Actin filaments were imaged as a function of time during the imposed deformation in the presence or absence of Latrunculin B, as reported in Fig. 7c. If compared with no-stretched cells (Supplementary Video 1) a partial remodelling of actin filaments network can be observed in stretched cells (Supplementary video 2), mainly in terms of filaments length. Conversely, an almost complete destruction of actin filaments can be observed in few minutes if cells are exposed to 100 nM LatrunculinB, a potent actin polymerization inhibitor (Supplementary video 3).

These results demonstrate actin imaging can be easily performed with the developed device as a function of cell deformation and time. Ad hoc algorithms can be then used for a deeper analysis of the remodelling.2,30

Discussion

Mechano-transduction is continuing to increase its importance as a biological research field thanks to the growing knowledge of the key role of mechanical stimulations in regulating cell behaviour. The development of innovative research tools is therefore of the utmost importance to help unravel the complicated interconnection between mechano-sensing elements and biochemical pathways within the cell.

In this work we present a novel multi-layered microfluidic chip for cell culturing in a mechanically active environment. The device allows real-time high-resolution imaging of the experiment allowing studying the dynamic response of cultured cells to mechanical stimuli. Moreover, relaying entirely on microfluidic technologies, the soluble microenvironment can be tightly controlled and monitored.11

The design of the device was optimized using numerical simulation to identify the relation between operational parameters, such as membrane thickness, channels shape and applied pressure difference, and cell deformation. The device was further improved by subjecting the etched glass to a thermal treatment in order to reduce surface roughness and thus sliding of the elastic membrane.

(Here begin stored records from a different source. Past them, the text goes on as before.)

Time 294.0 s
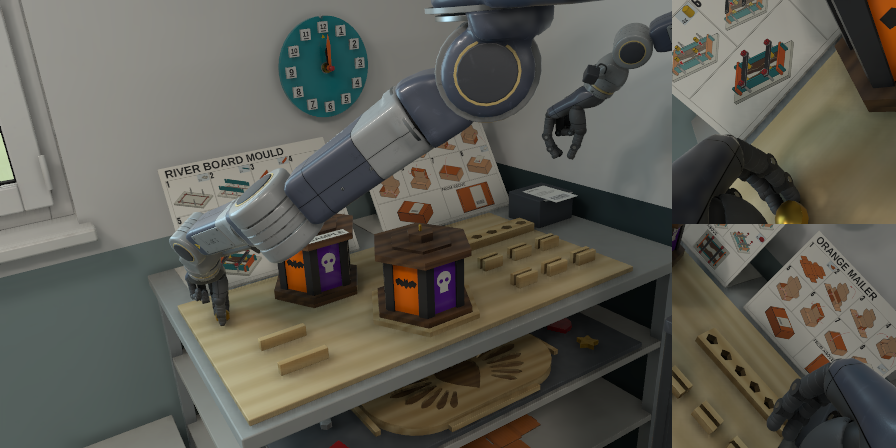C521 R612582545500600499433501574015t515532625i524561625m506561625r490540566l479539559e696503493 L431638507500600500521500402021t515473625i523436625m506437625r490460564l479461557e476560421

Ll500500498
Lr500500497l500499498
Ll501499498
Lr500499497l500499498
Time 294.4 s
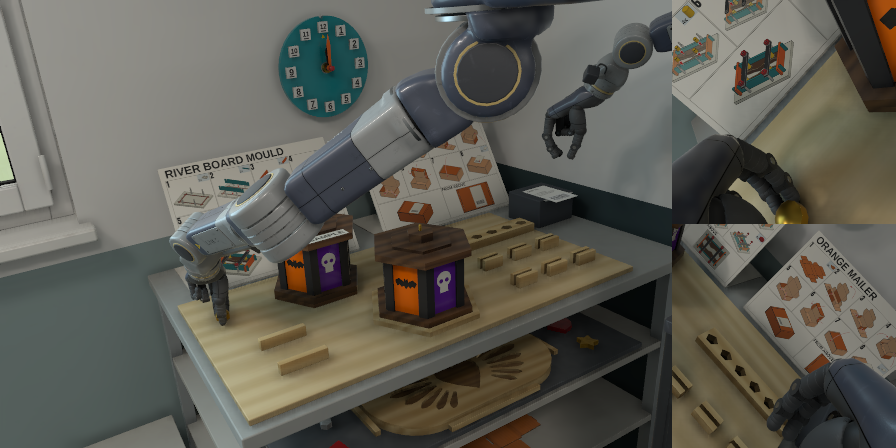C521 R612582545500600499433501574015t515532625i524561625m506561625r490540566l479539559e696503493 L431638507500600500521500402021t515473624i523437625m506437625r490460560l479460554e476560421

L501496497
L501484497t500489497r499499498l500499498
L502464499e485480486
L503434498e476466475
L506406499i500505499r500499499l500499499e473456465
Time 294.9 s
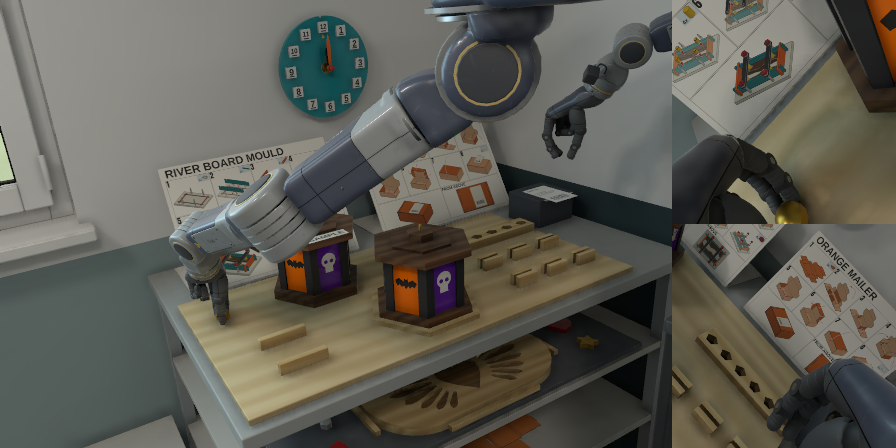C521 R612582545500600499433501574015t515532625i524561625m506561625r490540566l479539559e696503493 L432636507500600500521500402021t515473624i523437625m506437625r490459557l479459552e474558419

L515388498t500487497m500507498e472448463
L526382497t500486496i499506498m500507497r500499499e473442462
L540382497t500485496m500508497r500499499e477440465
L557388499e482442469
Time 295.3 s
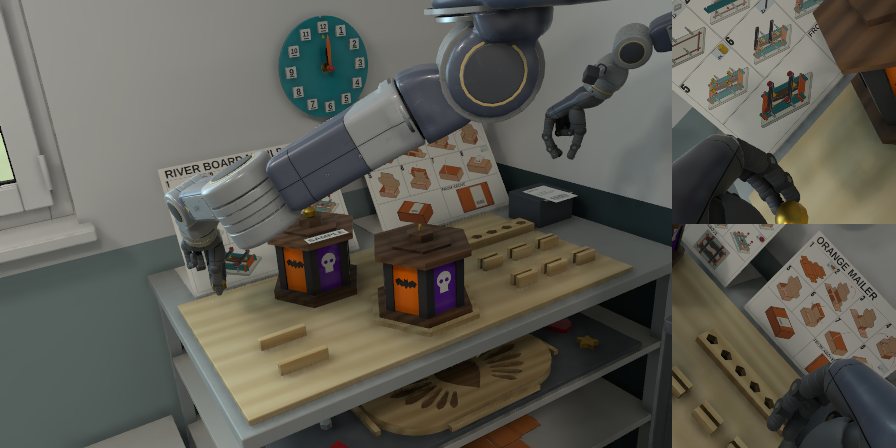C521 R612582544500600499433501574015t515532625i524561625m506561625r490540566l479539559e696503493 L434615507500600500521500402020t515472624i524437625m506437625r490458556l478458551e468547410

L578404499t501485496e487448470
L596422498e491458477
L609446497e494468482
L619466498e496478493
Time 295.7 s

The correct working of the serpentine shaped control channel was demonstrated and it was showed that the microfluidic device is fully biocompatible and is able to stretch cultured cells up to 20% total area deformation, showing a linear correlation between deformation and applied pressure difference.

The deformation imposed on the cultured cells can be easily tuned by varying the device design and the applied pressure difference. This allows exploring both physiological and pathological strain conditions and instantaneous responses can be easily analysed in more than one cells at the same time, thus increasing the readout significance.

A cell line previously used in the investigation of mechano-activated signalling pathways has been successfully seeded and stretched in the proposed device showing the promising ability of this technology to allow the real time visualization of the mechanical strain effect on cellular faith.

Taking advantage of the developed device we imaged actin filaments remodelling, by means of a fluorescent reporter cell line, in real time during the first minutes of stretching, observing partial remodelling of actin network, which could, in principle, be quantified by already developed algorithms.2,30

Overall, the novel developed device allows the unique combination of accurate cell mechanical stimulation, in line microscope analysis at high magnification while maintaining the focal plane and possibility to accurately control the soluble microenvironment thanks to automatic and precise medium delivery inside the microfluidic cell culture chamber. This will further support the increasing research in the field of mechano-transduction.